Insights

Student Housing, PNRR Funding and Tax Incentives for Deeds Relating to Student Accommodation

The Italian Tax Authority has addressed the exemption from registration tax and stamp duty applicable to deeds relating to properties intended for student accommodation in the context of projects financed under the National Recovery and Resilience Plan (PNRR).

Article 1-bis, paragraph 10, of Law No. 338/2000 provides for an exemption from registration tax and stamp duty for deeds concerning properties intended for university student housing entered into in connection with proposals admitted to PNRR funding.

The case addressed in ruling No. 60 of 3 March concerns an operator that applied to the Ministry of Universities and Research (“MUR”) for PNRR funding and intends to acquire a property to be used as student accommodation as part of a transfer of a business unit.
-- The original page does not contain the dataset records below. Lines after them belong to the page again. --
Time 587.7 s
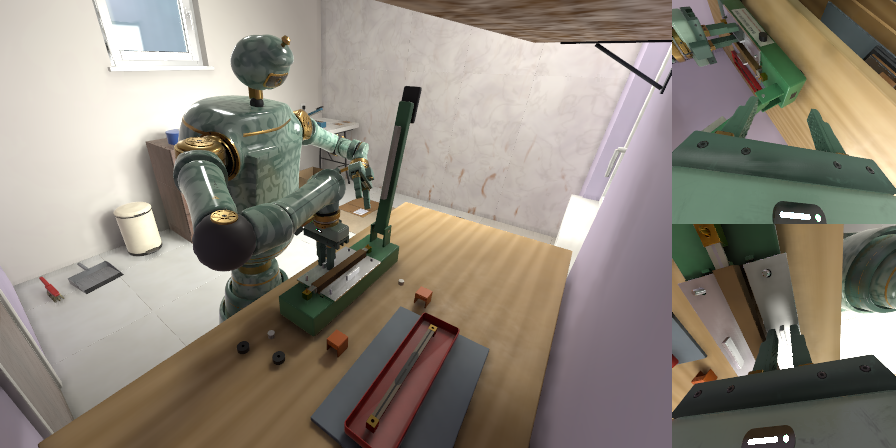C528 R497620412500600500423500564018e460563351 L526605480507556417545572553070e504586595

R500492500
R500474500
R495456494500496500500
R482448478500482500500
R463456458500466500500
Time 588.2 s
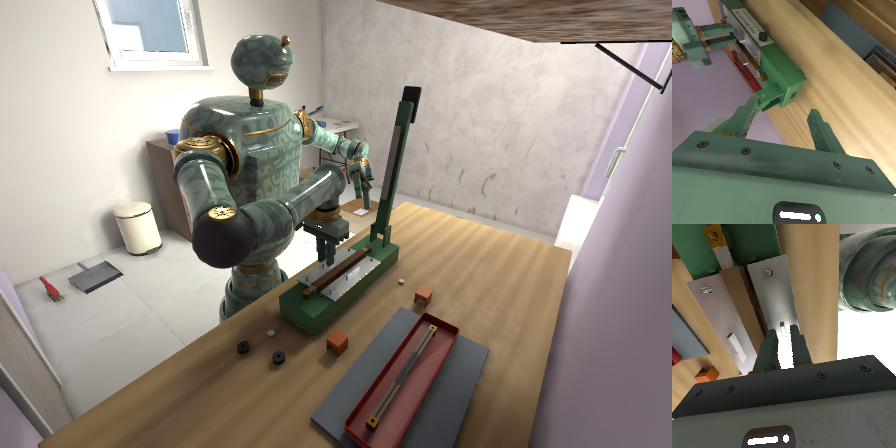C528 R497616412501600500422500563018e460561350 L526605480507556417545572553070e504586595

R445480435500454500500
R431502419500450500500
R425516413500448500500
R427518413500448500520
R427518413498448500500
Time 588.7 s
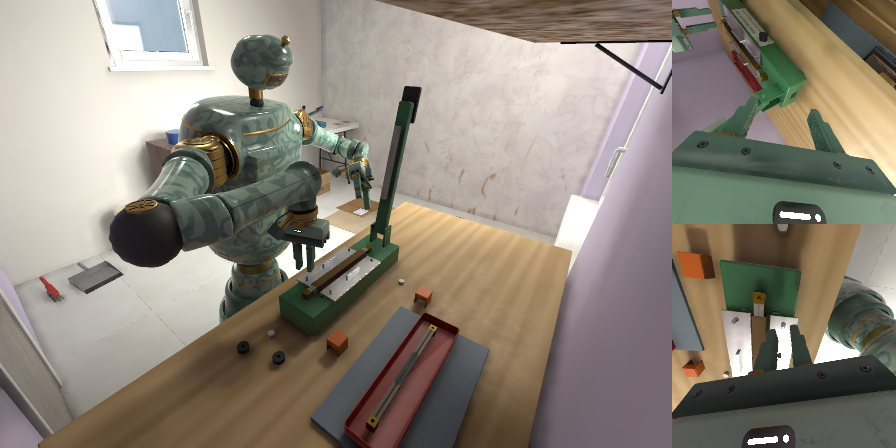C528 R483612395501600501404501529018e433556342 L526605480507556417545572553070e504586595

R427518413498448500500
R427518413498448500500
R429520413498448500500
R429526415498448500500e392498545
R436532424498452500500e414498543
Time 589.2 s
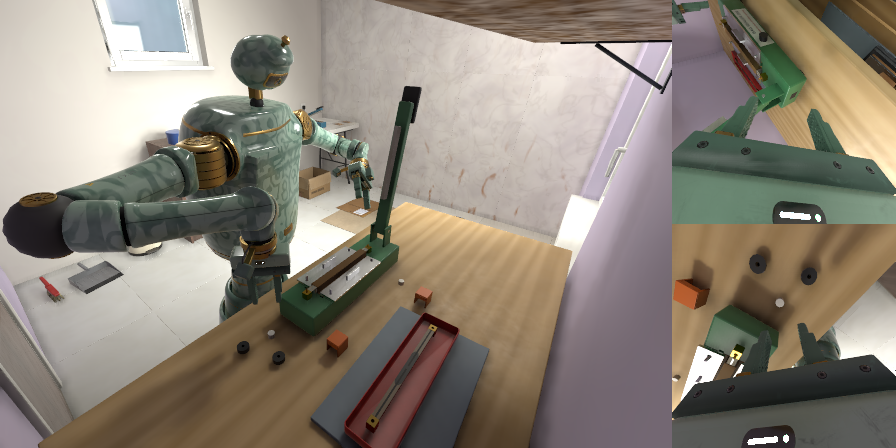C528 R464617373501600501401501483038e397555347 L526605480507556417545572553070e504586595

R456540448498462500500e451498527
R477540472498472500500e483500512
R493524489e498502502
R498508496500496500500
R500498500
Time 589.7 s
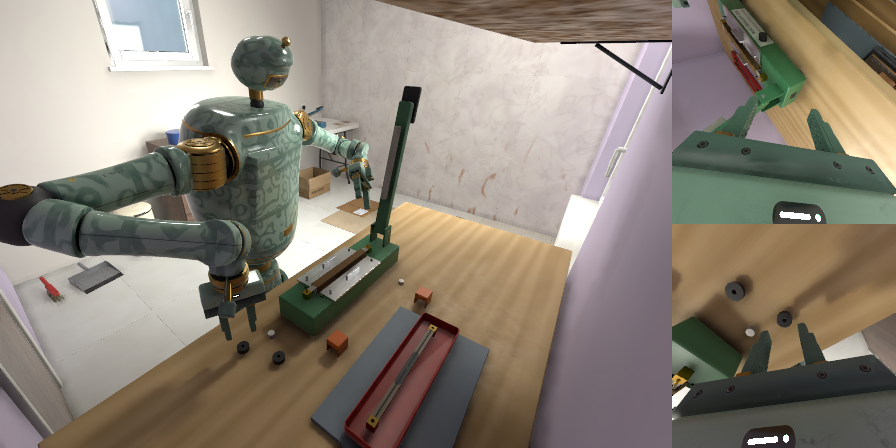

With regard to deeds for the acquisition of real estate, the tax incentive essentially applies to purchasers acquiring properties from private individuals or properties included in a business unit. In both cases, the transaction falls outside the scope of VAT and, in the absence of the above-mentioned tax relief, would ordinarily be subject to proportional registration tax (9%) and stamp duty.
The Tax Authority clarifies both the scope of application of the tax relief and the timing requirements for the real estate deed in order to benefit from the exemption.

The transfer of a business unit including a property intended for student accommodation may fall within the category of deeds concerning properties intended for university student housing entered into in connection with proposals admitted to PNRR funding. Accordingly, such a deed may benefit from the exemption from registration tax and stamp duty, limited to the portion relating to the property intended for student accommodation.
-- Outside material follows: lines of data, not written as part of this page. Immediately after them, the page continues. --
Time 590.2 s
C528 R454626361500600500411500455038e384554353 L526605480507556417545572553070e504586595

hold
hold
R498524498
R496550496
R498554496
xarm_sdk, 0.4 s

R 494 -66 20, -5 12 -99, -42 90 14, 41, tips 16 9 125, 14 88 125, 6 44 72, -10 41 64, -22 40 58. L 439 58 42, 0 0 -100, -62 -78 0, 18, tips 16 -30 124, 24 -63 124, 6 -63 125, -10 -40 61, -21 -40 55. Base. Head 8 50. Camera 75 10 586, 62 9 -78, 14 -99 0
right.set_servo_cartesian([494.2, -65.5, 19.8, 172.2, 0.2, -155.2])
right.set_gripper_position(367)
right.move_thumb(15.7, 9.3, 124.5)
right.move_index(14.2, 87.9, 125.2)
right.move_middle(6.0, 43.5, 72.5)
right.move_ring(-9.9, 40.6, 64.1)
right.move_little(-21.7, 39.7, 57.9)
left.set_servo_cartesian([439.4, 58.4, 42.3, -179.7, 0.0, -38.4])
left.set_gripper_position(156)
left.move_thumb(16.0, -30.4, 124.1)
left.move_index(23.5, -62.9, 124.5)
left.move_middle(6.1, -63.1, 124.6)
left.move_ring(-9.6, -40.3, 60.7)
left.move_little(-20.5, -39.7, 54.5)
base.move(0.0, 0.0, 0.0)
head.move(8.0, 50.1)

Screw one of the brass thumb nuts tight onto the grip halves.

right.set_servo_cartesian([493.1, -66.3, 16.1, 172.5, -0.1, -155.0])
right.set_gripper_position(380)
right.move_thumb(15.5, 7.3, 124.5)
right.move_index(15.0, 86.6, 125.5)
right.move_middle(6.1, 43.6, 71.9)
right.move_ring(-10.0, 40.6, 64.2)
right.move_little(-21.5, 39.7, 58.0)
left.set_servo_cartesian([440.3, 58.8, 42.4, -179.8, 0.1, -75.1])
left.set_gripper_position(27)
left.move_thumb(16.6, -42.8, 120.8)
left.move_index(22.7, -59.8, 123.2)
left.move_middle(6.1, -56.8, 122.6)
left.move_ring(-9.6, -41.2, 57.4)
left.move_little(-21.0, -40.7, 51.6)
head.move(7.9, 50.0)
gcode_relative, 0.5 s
A timing requirement also applies: the tax relief applies only to deeds executed after admission to the PNRR funding pursuant to Article 2 of Ministerial Decree No. 481 of 2024. Conversely, deeds executed after the submission of the application to the MUR but before admission to PNRR funding would not benefit from the exemption from registration tax and stamp duty.

Specifically, the ruling states that “once the applicant becomes the recipient of the public funding in question and, therefore, where the proposal has been admitted to funding pursuant to Article 2 of the above-mentioned Ministerial Decree No. 481 of 2024, the applicant may benefit from the tax incentives provided for under Article 1-bis, paragraph 10 of Law No. 338 of 2000 and, in particular, from the exemption from stamp duty and registration tax”.

The interpretation provided in the ruling regarding the timing requirement does not appear entirely convincing. The ruling appears to rely mainly on Article 18 of Ministerial Decree No. 481 of 2024, according to which “entities responsible for projects admitted to funding benefit from the applicable tax incentives”, including those provided for under Article 1-bis, paragraph 10.

However, there are systematic arguments supporting the application of the tax relief also to deeds executed after the submission of the application for PNRR funding and before the formal admission to the funding.

For instance, the statutory provision introducing the tax incentive (Article 1-bis, paragraph 10 of Law No. 338/2000) refers to deeds entered into “in connection with” proposals admitted to PNRR funding, without expressly requiring that the deed be executed only after the formal admission to funding.
Moreover, the applicable rules provide for the revocation of the tax incentive where certain requirements cease to be met after admission to PNRR funding. This mechanism appears consistent with a tax relief potentially granted to deeds executed during the period between the submission of the application to the MUR and the formal admission to PNRR funding.

According to the current position of the Tax Authority, as expressed in the ruling, deeds relating to properties intended for student accommodation executed between the submission of the application and the formal admission to PNRR funding would not qualify for the tax incentive, even if the property were subsequently admitted to PNRR funding.
This issue directly affects the scope of application of the tax relief. Limiting the benefit only to deeds executed after admission to PNRR funding may, in practice, significantly reduce the effectiveness of the tax incentive.